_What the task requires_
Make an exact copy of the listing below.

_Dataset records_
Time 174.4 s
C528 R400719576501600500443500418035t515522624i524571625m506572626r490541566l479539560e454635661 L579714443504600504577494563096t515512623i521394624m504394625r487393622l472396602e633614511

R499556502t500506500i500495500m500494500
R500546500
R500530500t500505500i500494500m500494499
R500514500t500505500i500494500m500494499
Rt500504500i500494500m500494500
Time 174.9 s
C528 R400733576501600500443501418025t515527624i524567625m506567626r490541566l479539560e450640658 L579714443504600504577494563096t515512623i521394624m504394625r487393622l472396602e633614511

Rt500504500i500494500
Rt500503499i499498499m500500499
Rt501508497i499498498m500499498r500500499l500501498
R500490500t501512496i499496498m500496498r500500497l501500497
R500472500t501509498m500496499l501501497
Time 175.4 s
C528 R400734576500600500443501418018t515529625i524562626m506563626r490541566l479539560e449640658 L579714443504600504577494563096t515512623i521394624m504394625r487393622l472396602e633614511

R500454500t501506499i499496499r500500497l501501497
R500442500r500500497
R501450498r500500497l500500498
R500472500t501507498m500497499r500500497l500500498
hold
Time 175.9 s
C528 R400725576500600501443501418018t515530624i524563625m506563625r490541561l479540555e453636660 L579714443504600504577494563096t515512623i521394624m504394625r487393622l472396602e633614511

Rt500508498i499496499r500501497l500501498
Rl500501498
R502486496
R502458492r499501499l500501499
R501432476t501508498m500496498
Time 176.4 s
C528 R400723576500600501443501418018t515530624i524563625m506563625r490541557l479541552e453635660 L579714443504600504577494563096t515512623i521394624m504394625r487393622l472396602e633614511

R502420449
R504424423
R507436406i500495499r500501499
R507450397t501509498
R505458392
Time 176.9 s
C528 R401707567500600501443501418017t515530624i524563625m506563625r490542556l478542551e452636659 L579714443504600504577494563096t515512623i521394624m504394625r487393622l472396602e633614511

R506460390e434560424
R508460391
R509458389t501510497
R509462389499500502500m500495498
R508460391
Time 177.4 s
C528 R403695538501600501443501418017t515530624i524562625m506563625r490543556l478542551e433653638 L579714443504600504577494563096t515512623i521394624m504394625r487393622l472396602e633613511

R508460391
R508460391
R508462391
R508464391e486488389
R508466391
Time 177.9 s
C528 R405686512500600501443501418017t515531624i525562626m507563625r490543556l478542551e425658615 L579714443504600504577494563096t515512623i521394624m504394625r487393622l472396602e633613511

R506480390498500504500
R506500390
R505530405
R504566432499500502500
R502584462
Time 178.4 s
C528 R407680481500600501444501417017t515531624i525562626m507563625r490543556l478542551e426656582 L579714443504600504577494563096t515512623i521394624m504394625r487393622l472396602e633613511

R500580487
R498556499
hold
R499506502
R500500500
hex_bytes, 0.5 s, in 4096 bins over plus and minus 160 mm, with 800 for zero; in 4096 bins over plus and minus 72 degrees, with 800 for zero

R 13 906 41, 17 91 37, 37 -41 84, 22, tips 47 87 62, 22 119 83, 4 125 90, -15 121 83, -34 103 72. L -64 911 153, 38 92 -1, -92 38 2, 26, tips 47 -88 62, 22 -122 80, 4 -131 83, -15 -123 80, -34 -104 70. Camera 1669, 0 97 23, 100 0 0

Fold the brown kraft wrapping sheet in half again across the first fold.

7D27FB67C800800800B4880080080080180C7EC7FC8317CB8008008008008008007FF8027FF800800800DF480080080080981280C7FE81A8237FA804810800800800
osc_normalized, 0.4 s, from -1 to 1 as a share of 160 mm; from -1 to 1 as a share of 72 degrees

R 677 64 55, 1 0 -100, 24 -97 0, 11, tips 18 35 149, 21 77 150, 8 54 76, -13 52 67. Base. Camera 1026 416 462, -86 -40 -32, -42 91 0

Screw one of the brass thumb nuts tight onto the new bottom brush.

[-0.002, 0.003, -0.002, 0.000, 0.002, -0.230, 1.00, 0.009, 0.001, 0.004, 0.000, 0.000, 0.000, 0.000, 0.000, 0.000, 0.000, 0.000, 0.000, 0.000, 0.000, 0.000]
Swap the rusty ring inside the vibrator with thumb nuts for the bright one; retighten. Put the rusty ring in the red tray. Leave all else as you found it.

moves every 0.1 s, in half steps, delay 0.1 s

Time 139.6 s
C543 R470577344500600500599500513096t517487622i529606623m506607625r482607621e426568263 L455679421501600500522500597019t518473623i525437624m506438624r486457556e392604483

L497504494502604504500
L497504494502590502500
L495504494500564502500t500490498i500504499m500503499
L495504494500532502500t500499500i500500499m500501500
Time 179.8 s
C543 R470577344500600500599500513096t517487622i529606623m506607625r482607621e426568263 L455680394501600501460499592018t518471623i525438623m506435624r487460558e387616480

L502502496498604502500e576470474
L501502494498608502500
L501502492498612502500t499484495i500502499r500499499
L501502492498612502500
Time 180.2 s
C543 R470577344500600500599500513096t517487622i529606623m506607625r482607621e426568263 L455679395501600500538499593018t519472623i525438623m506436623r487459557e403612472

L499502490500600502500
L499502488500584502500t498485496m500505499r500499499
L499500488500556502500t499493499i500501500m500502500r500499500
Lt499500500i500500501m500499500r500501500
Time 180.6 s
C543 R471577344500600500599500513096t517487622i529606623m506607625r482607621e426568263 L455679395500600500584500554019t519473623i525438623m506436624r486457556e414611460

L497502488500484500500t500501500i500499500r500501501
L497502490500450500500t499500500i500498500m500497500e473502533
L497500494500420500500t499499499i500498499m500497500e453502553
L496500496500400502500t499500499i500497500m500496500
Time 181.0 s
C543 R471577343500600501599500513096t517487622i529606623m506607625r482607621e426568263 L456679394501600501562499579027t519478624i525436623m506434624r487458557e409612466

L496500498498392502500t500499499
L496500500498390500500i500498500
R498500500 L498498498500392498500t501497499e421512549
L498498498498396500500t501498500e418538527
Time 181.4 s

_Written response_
Time 174.4 s
C528 R400719576501600500443500418035t515522624i524571625m506572626r490541566l479539560e454635661 L579714443504600504577494563096t515512623i521394624m504394625r487393622l472396602e633614511

R499556502t500506500i500495500m500494500
R500546500
R500530500t500505500i500494500m500494499
R500514500t500505500i500494500m500494499
Rt500504500i500494500m500494500
Time 174.9 s
C528 R400733576501600500443501418025t515527624i524567625m506567626r490541566l479539560e450640658 L579714443504600504577494563096t515512623i521394624m504394625r487393622l472396602e633614511

Rt500504500i500494500
Rt500503499i499498499m500500499
Rt501508497i499498498m500499498r500500499l500501498
R500490500t501512496i499496498m500496498r500500497l501500497
R500472500t501509498m500496499l501501497
Time 175.4 s
C528 R400734576500600500443501418018t515529625i524562626m506563626r490541566l479539560e449640658 L579714443504600504577494563096t515512623i521394624m504394625r487393622l472396602e633614511

R500454500t501506499i499496499r500500497l501501497
R500442500r500500497
R501450498r500500497l500500498
R500472500t501507498m500497499r500500497l500500498
hold
Time 175.9 s
C528 R400725576500600501443501418018t515530624i524563625m506563625r490541561l479540555e453636660 L579714443504600504577494563096t515512623i521394624m504394625r487393622l472396602e633614511

Rt500508498i499496499r500501497l500501498
Rl500501498
R502486496
R502458492r499501499l500501499
R501432476t501508498m500496498
Time 176.4 s
C528 R400723576500600501443501418018t515530624i524563625m506563625r490541557l479541552e453635660 L579714443504600504577494563096t515512623i521394624m504394625r487393622l472396602e633614511

R502420449
R504424423
R507436406i500495499r500501499
R507450397t501509498
R505458392
Time 176.9 s
C528 R401707567500600501443501418017t515530624i524563625m506563625r490542556l478542551e452636659 L579714443504600504577494563096t515512623i521394624m504394625r487393622l472396602e633614511

R506460390e434560424
R508460391
R509458389t501510497
R509462389499500502500m500495498
R508460391
Time 177.4 s
C528 R403695538501600501443501418017t515530624i524562625m506563625r490543556l478542551e433653638 L579714443504600504577494563096t515512623i521394624m504394625r487393622l472396602e633613511

R508460391
R508460391
R508462391
R508464391e486488389
R508466391
Time 177.9 s
C528 R405686512500600501443501418017t515531624i525562626m507563625r490543556l478542551e425658615 L579714443504600504577494563096t515512623i521394624m504394625r487393622l472396602e633613511

R506480390498500504500
R506500390
R505530405
R504566432499500502500
R502584462
Time 178.4 s
C528 R407680481500600501444501417017t515531624i525562626m507563625r490543556l478542551e426656582 L579714443504600504577494563096t515512623i521394624m504394625r487393622l472396602e633613511

R500580487
R498556499
hold
R499506502
R500500500
hex_bytes, 0.5 s, in 4096 bins over plus and minus 160 mm, with 800 for zero; in 4096 bins over plus and minus 72 degrees, with 800 for zero

R 13 906 41, 17 91 37, 37 -41 84, 22, tips 47 87 62, 22 119 83, 4 125 90, -15 121 83, -34 103 72. L -64 911 153, 38 92 -1, -92 38 2, 26, tips 47 -88 62, 22 -122 80, 4 -131 83, -15 -123 80, -34 -104 70. Camera 1669, 0 97 23, 100 0 0

Fold the brown kraft wrapping sheet in half again across the first fold.

7D27FB67C800800800B4880080080080180C7EC7FC8317CB8008008008008008007FF8027FF800800800DF480080080080981280C7FE81A8237FA804810800800800
osc_normalized, 0.4 s, from -1 to 1 as a share of 160 mm; from -1 to 1 as a share of 72 degrees

R 677 64 55, 1 0 -100, 24 -97 0, 11, tips 18 35 149, 21 77 150, 8 54 76, -13 52 67. Base. Camera 1026 416 462, -86 -40 -32, -42 91 0

Screw one of the brass thumb nuts tight onto the new bottom brush.

[-0.002, 0.003, -0.002, 0.000, 0.002, -0.230, 1.00, 0.009, 0.001, 0.004, 0.000, 0.000, 0.000, 0.000, 0.000, 0.000, 0.000, 0.000, 0.000, 0.000, 0.000, 0.000]
Swap the rusty ring inside the vibrator with thumb nuts for the bright one; retighten. Put the rusty ring in the red tray. Leave all else as you found it.

moves every 0.1 s, in half steps, delay 0.1 s

Time 139.6 s
C543 R470577344500600500599500513096t517487622i529606623m506607625r482607621e426568263 L455679421501600500522500597019t518473623i525437624m506438624r486457556e392604483

L497504494502604504500
L497504494502590502500
L495504494500564502500t500490498i500504499m500503499
L495504494500532502500t500499500i500500499m500501500
Time 179.8 s
C543 R470577344500600500599500513096t517487622i529606623m506607625r482607621e426568263 L455680394501600501460499592018t518471623i525438623m506435624r487460558e387616480

L502502496498604502500e576470474
L501502494498608502500
L501502492498612502500t499484495i500502499r500499499
L501502492498612502500
Time 180.2 s
C543 R470577344500600500599500513096t517487622i529606623m506607625r482607621e426568263 L455679395501600500538499593018t519472623i525438623m506436623r487459557e403612472

L499502490500600502500
L499502488500584502500t498485496m500505499r500499499
L499500488500556502500t499493499i500501500m500502500r500499500
Lt499500500i500500501m500499500r500501500
Time 180.6 s
C543 R471577344500600500599500513096t517487622i529606623m506607625r482607621e426568263 L455679395500600500584500554019t519473623i525438623m506436624r486457556e414611460

L497502488500484500500t500501500i500499500r500501501
L497502490500450500500t499500500i500498500m500497500e473502533
L497500494500420500500t499499499i500498499m500497500e453502553
L496500496500400502500t499500499i500497500m500496500
Time 181.0 s
C543 R471577343500600501599500513096t517487622i529606623m506607625r482607621e426568263 L456679394501600501562499579027t519478624i525436623m506434624r487458557e409612466

L496500498498392502500t500499499
L496500500498390500500i500498500
R498500500 L498498498500392498500t501497499e421512549
L498498498498396500500t501498500e418538527
Time 181.4 s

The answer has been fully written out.